Re. the "Slothropite heresy"
Terrance
lycidas2 at earthlink.net
Sun Feb 4 23:08:21 CST 2001
jbor wrote:
>
> I don't think, at least with Slothrop pondering his ancestor's heresy there
> on 555-6, it was ever a question of a return to some Eden.
Nope he's not pondering that here.
When I addressed a specific example from the text you
misread it as a general statement.
Now I make a broader point and you misread it as my
misreading the specific example.
So it goes, we can't communicate, but that's obvious
so...........
>
> Pynchon's fascination with "road/s not taken" places him right in the midst
> of the American literary tradition btw.
>
> best
Yeah, the "CENTRIFUGAL LURES" that tug at Americans
miraculously, calling us to
explore the "EXPANSION OF POSSIBILITIES." [Slow Learner]

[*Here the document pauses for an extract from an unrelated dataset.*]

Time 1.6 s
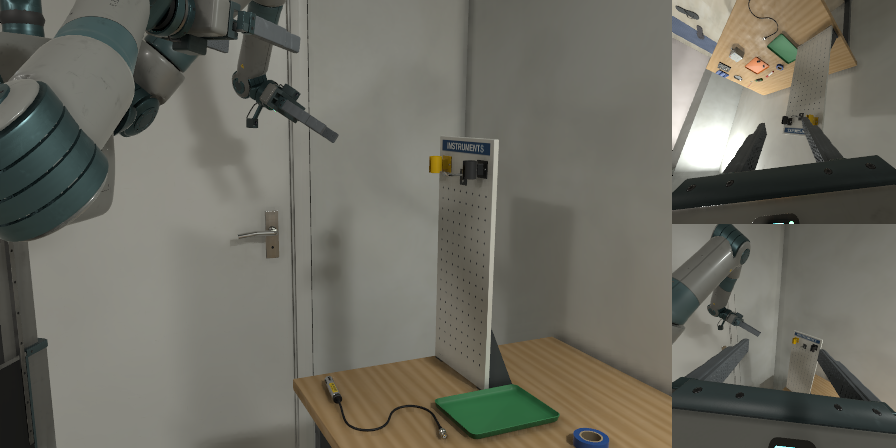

Kerouac, (again, the Parody of Paradise, i.e. what Sal
learns/what Benny doesn't), Thoreau, Melville, Fitzgerald,
Twain, Cooper, Kesey, Mailer, London, Whitman, Steinbeck,
Frosty the blow man, was a snorting happy soul, with a
drippy tune and a silver spoon and two eyes like toilet
bowls, and I Yet knowing how way leads on to way,
I doubt if I should ever come back, so bye bye.
OH, On March 14, 1956, William E. B. Du Bois, then age 88,
was barred from speaking at Levitown Hall by the Oyster Bay
Town Supervisors. The ruling was based on the "fact" that
Du Bois and his organization were communist subversives
according to the Attorney General of these United States.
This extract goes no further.